Background: Recent advances in sequencing technologies and bioinformatics tools have allowed for large-scale microbiome studies that are rapidly advancing medical research. However, small changes in technique or analysis can significantly alter the results and lead to conflicting findings. Quantifying the technical versus biological variation expected in targeted 16S rRNA gene sequencing studies and how this variation changes with input biomass is critical to guide meaningful interpretation of the current literature and plan future research.

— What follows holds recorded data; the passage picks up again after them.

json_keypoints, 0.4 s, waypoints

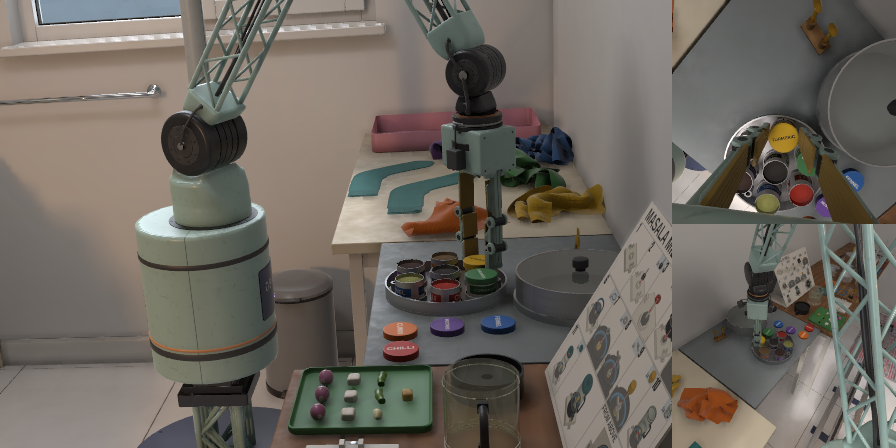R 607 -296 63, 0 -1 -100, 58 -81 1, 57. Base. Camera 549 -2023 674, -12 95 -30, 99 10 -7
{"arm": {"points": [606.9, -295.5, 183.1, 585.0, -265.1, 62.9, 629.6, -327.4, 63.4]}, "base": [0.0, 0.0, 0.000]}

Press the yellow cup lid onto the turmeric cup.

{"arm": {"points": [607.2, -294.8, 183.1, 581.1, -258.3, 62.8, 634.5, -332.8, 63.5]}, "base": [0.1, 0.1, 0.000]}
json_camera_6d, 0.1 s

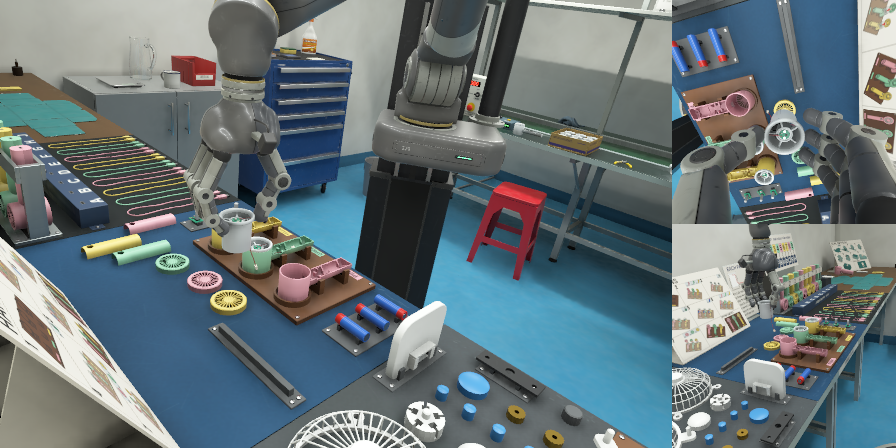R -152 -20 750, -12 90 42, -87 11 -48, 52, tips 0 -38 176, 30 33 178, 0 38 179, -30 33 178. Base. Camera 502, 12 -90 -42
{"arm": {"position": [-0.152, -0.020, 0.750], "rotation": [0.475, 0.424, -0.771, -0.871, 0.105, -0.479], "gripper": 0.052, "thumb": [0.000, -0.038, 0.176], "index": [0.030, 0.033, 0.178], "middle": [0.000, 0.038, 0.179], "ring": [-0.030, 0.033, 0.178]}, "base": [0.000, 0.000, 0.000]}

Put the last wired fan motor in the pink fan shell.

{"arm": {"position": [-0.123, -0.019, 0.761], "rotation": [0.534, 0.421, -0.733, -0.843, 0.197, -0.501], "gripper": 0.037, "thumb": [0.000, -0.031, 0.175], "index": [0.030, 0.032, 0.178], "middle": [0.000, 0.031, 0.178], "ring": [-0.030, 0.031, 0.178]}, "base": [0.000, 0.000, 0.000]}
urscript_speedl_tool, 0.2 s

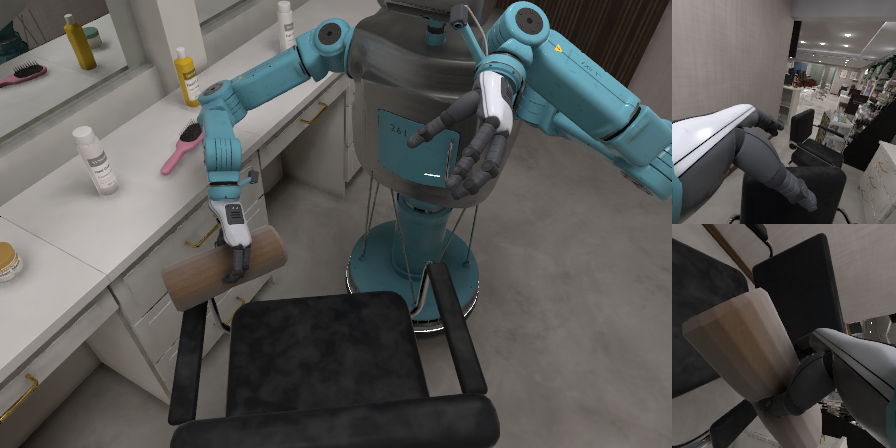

Results: Data were compiled from 469 sequencing libraries across 19 separate targeted 16S rRNA gene sequencing runs over a 2.5-year time period. Following removal of contaminant sequences identified from negative controls, 244 samples retained sufficient reads for further analysis. Coefficients of variation for intra- and inter-assay variation from repeated measurements of a bacterial mock community ranged from 8.7 to 37.6% (intra) and 15.6 to 80.5% (inter) for all but one genus of bacteria whose relative abundance was greater than 1%. Intra- versus inter-assay Bray-Curtis pairwise distances for a single stool sample were 0.11 versus 0.31, whereas intra-assay variation from repeat stool samples from the same donor was greater at 0.38 (Wilcoxon p = 0.001). A dilution series of the bacterial mock community was used to assess the effect of input biomass on variability. Pairwise distances increased with more dilute samples, and estimates of relative abundance became unreliable below approximately 100 copies of the 16S rRNA gene per microliter. Using this data, we created a prediction model to estimate the expected variation in microbiome measurements for given input biomass and relative abundance values.
Conclusions: Well-controlled microbiome studies are sufficiently robust to capture small biological effects and can achieve levels of variability consistent with clinical assays. Relative abundance is negatively associated with measures of variability and has a stronger effect on variability than does absolute biomass, suggesting that it is feasible to detect differences in bacterial populations in very low-biomass samples. Further, by quantifying the effect of biomass and relative abundance on compositional variability, we developed a tool for defining the expected variance in a given microbiome study.
Keywords: Accuracy; Biological variation; Biomass; Precision; Technical variation.